The merge commits (145e1aa and a199e71) each have only one parent and do not point to the merged commits. This ancestry is then lost when running git log. As a result, it will later be really difficult or impossible to find the commits from those branches again, especially if the corresponding branches have been removed from the origin.

Grafts To The Rescue

You can override parents of a commit in Git using a file called grafts, which needs to reside in .git/info/. In consists of several lines with commit hashes separated by a space character, where the first hash is the commit you want to define parents for, and the following hashes are the parents.

Note: you must use full hashes, not abbreviated ones.

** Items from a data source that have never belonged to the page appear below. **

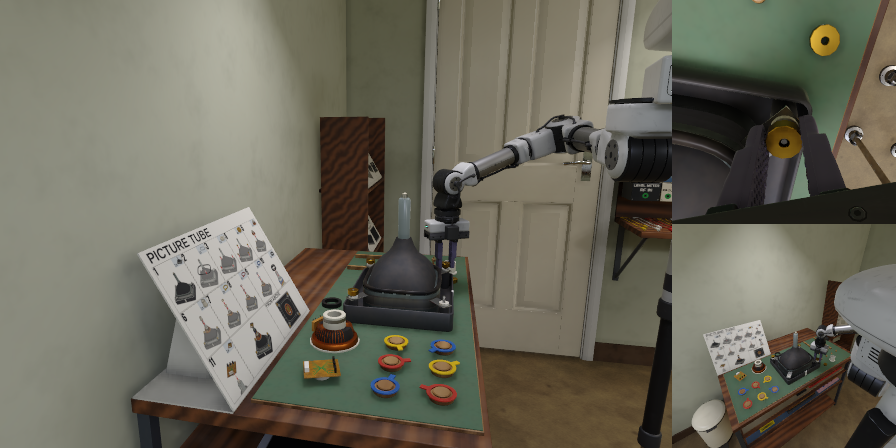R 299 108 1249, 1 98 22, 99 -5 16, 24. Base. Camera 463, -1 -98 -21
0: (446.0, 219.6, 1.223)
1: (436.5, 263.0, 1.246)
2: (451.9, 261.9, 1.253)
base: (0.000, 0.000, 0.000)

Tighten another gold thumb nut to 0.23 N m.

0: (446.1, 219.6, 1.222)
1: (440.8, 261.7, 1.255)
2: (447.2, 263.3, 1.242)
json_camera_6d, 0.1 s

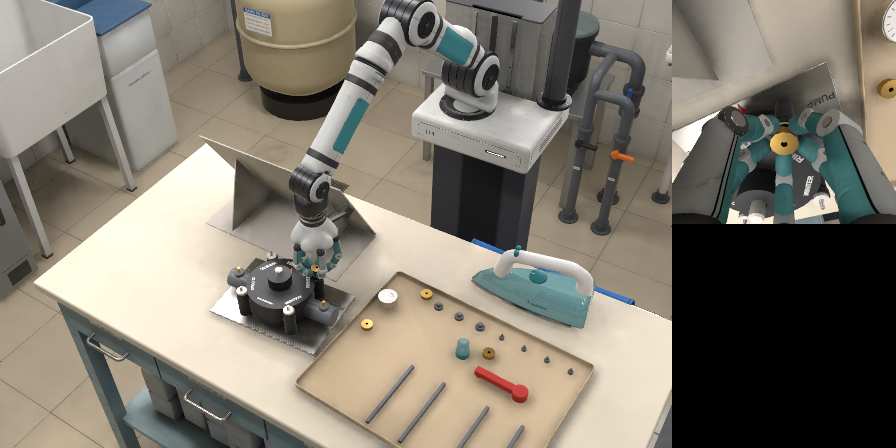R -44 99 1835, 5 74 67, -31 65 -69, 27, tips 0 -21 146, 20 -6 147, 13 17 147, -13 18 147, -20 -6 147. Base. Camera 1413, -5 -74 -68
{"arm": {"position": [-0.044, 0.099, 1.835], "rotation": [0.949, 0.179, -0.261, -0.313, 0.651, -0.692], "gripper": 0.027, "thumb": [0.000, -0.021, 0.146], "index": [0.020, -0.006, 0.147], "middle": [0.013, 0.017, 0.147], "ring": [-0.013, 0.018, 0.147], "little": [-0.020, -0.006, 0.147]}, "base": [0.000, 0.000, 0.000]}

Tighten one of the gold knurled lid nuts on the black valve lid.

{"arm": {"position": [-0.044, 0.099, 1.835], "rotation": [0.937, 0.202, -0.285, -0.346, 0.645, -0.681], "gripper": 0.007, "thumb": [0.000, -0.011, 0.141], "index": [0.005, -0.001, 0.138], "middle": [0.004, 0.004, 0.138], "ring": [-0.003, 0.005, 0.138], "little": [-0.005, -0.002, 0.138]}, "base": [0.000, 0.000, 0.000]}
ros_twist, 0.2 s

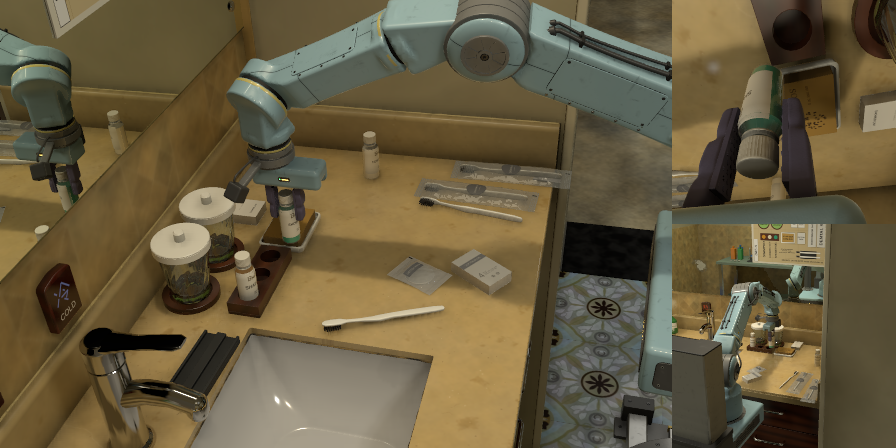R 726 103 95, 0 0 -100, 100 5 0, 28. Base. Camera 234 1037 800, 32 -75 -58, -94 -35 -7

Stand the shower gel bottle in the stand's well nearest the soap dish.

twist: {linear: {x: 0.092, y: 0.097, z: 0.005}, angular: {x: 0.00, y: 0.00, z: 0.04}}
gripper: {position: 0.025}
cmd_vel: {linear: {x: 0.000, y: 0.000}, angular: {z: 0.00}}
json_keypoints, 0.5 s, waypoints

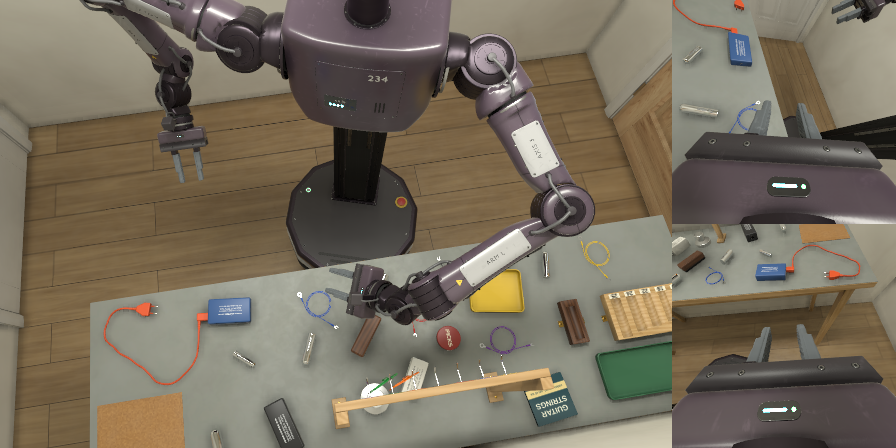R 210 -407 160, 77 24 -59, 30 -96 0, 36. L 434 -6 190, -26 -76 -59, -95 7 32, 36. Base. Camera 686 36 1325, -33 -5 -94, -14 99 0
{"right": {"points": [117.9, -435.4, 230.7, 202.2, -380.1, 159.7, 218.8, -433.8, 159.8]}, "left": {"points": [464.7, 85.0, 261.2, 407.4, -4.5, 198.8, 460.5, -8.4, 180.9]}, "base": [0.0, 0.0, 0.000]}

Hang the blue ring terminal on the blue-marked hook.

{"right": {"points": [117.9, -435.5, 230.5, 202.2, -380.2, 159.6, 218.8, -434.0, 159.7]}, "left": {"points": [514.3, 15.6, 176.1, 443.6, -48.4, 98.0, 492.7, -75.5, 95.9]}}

To fix the history above, we must define the parents in .git/info/grafts:

a199e7194c5a4382c7d1057c84a55fcb535c8ed2 2121341005ef4fee0c1755d9ee083b6f0fbaf295 145e1aa687c7b1277c683b8116324a1552ba6454
145e1aa687c7b1277c683b8116324a1552ba6454 6e8e6828f7be352571faccef981568f4acc9ccb1 2a9b5ccf4b0870973508b37bef8d7759889a4f27

Note: for a merge from, say, master to a branch (to sync the branch with master/trunk), you would use $synccommit $lastmastercommit $lastbranchcommit.

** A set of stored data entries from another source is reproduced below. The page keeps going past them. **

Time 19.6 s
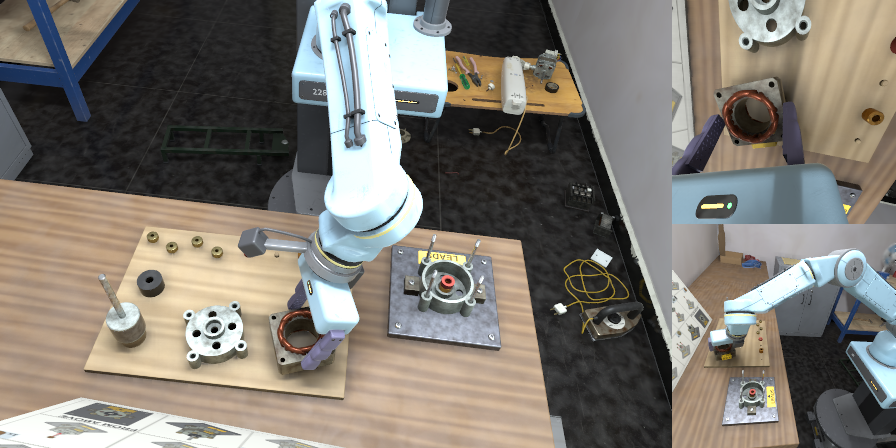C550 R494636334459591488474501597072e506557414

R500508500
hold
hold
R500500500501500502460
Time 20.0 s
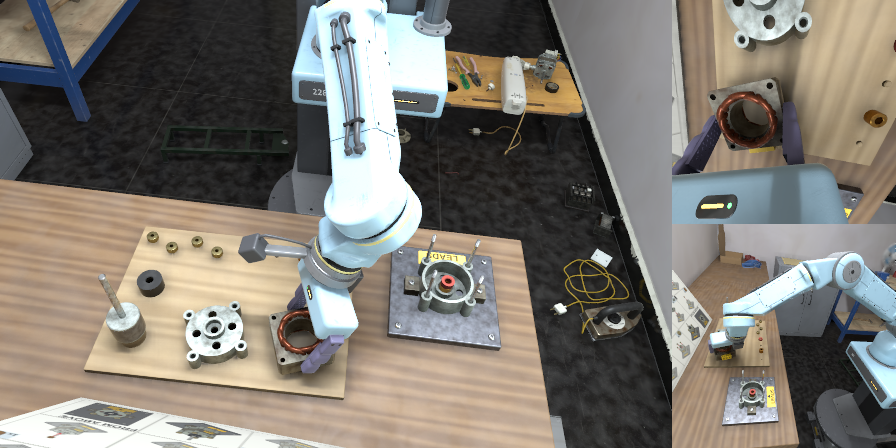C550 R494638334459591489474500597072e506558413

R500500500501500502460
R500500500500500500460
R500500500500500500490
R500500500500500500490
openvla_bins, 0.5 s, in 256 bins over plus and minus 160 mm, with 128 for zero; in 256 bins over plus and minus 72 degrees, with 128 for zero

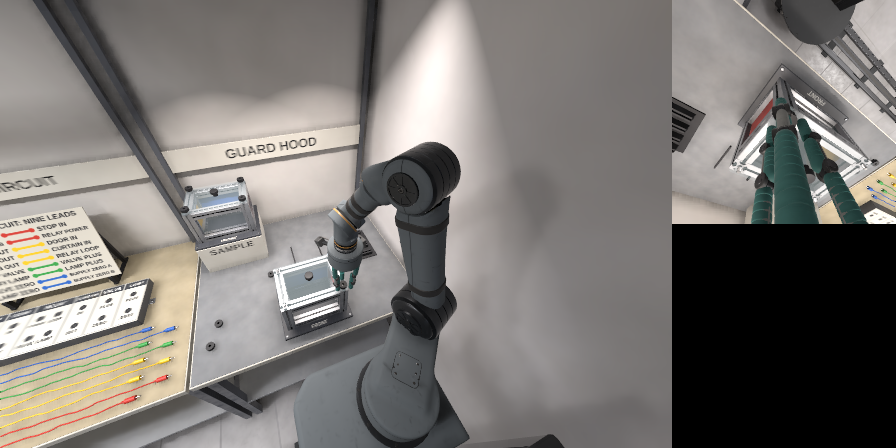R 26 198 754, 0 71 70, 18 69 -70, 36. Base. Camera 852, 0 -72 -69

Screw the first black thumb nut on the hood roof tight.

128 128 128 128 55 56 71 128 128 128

If we now run git log --pretty=format:\"%h %ad | %s%d [%an]\" --graph --date=short, things will look just like we expected.

We can then run git filter-branch to make the grafts permanent (see step “Manual Conversion” below). Note that this will change commit hashes.

Manual Conversion

  1. Run svn2git http://svn.example.org/repos --no-minimize-url --metadata --authors authors.txt
  2. Create a file .git/info/grafts (you can use git svn find-rev r$rev $branch to find a Git commit hash for an SVN revision number)
  3. Run git filter-branch --tag-name-filter cat -- --all to make the grafts permanent
  4. Check if the history looks fine
  5. Run git for-each-ref --format="%(refname)" refs/original/ | xargs -n 1 git update-ref -d to clean up the backups created by git-filter-branch
  6. Remove the now obsolete .git/info/grafts

Automatic Conversion

For the Agavi migration, we wrote a script to automate this process; it uses a grafts file that contains SVN revision numbers (and their branch names) and converts it to a grafts file fit for consumption by Git. We will put that script up on GitHub together with the rest of our migration toolkit in a few days.

Broken Branches

The Agavi documentation repository contains a broken branch, where the branch was made from only a portion of trunk, not from the whole of trunk, in revision 4285. When running this through svn2git, the whole history would be terribly confused and a lot of commits would appear as duplicates since git-svn interpreted the branch point wrong.

The fix in this case was to simply ignore that branch and only use its merge back to trunk (in revision 4308), as the loss of history information in this case was negligible. We told svn2git top stop at the revision before the branch was created, and resume at the revision where the branch gets merged back to trunk (this required a patch to svn2git):

$ svn2git http://svn.agavi.org/documentation --revision 2721:4284 --no-minimize-url --metadata --authors authors.txt
$ git svn fetch -q --revision 4308:HEAD
$ git merge -q svn/trunk

We’re only merging svn/trunk in this case as all the commits from 4308 onwards were made to trunk. Also, between 4284 and 4308, all commits in this repository were in the branch we’re skipping - had there been commits to trunk or other branches, things would have been a tiny bit more complicated, with several calls to git svn fetch and git merge to put the pieces together correctly.